Recommendations (next steps)

P0 (high value, low effort)

Decide an explicit public incident disclosure posture:
Option A: always add a public-safe /changelog entry for sev0/sev1 incidents.
Option B: only add a public-safe entry when it changes user expectations (outage, integrity risk, policy change).
Make doc maintenance part of normal ops:
During the quarterly cadence, skim the production runbook + incident response playbook and fix drift discovered during real operations.

P1 (medium value, moderate effort)

(Implemented) Docs link/path sanity checks + decision records are now in place.

P2 (later / if team grows)

If/when there are multiple regular committers:
switch to PR-only merges (branch protection required checks),
introduce CODEOWNERS for high-risk areas (deployment/ops/policy pages),
require review for public-policy copy changes.

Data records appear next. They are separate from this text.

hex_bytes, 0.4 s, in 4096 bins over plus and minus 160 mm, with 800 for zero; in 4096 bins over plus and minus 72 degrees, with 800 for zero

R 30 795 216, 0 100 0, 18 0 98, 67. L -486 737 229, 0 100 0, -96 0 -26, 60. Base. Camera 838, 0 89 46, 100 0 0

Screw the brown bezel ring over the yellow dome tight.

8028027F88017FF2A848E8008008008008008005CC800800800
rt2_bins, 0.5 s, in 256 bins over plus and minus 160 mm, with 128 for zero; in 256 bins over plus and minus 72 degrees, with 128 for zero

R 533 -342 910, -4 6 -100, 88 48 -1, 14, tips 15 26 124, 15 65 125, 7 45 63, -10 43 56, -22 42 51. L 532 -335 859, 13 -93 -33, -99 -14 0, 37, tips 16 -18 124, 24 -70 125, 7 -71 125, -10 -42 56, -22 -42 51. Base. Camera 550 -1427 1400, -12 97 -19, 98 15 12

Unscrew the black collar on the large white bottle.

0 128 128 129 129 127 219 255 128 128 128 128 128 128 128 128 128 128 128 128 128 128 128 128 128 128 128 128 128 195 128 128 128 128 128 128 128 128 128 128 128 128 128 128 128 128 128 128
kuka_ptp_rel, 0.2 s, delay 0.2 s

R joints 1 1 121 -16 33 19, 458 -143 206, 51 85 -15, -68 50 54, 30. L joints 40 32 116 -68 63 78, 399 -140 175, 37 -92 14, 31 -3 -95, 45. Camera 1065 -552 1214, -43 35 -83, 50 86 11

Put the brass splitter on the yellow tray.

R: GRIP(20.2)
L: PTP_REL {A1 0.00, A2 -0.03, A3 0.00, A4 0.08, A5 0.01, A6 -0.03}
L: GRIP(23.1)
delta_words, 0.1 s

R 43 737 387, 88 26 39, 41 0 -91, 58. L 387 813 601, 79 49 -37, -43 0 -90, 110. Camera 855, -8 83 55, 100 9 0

“Top notch” principles to keep

Prefer stable, scripted entrypoints over fragile shell snippets.
Keep internal docs public-safe by default (assume they may be shared).
Separate “what exists and how to operate it” from “how we got here” (planning/implemented plans).
Treat verification as first-class: every operational procedure should define what “done” means.